Alison's last structure is the 'tsunami,' which she describes as a wave made of cells. Her one example is David Mitchell's Cloud Atlas. If I were her, I would have moved her discussion of "Lust" to this section, because I think her point about thematic movement makes more sense here, while in truly 'cellular' stories, the sense of change comes primarily from the reader's accumulated knowledge rather than from any change in the content.
 
One kind of story structure I've thought about before is one I call, in my own head, the science fictional story structure (SFnal structure, for short.) I imagine it looking like ever expanding ripples in a pond, which I suppose would make it a variation on Alison's explosion structure. 
 
The SFnal structure takes advantage of the existence of certain rules about how the fictional world works, and explores the implications of those rules, often moving from the smallest to the largest.

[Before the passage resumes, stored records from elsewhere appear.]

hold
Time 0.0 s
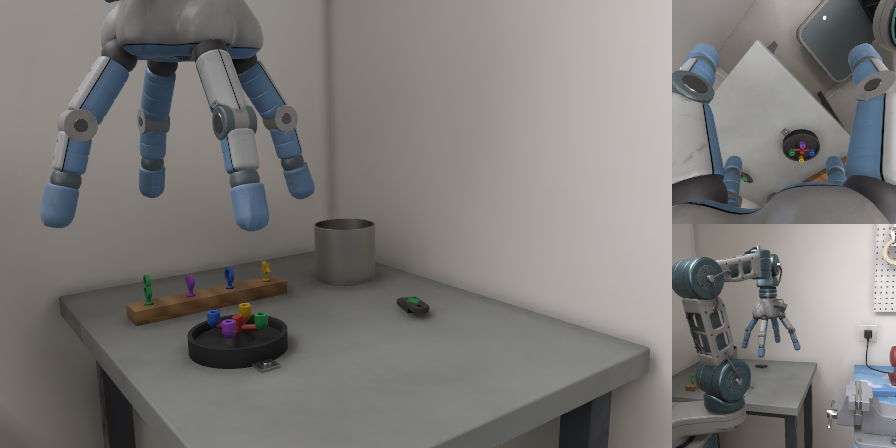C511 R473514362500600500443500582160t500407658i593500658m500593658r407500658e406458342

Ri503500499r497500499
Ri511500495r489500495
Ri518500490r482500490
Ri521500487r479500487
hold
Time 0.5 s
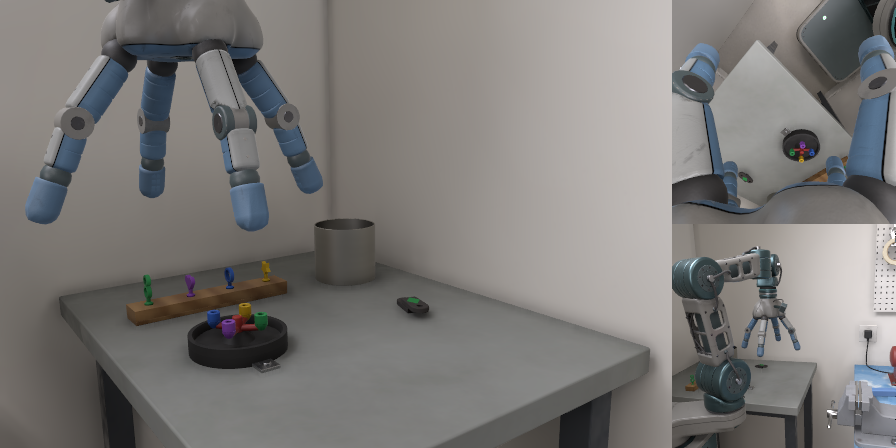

In particular, I think this structure can be playful, by looking for anything that's vague or inconsistent in the simplest statement of the rules, and wiggling a curious finger into those cracks to try to pry them open. 
 
The way that the first season of Person of Interest keeps looking for all the possible ways the investigators could be misled by the single clue their computer gives them is an example of the SFnal structure, I think, as is the surprising reversal at the end of the film Colossal.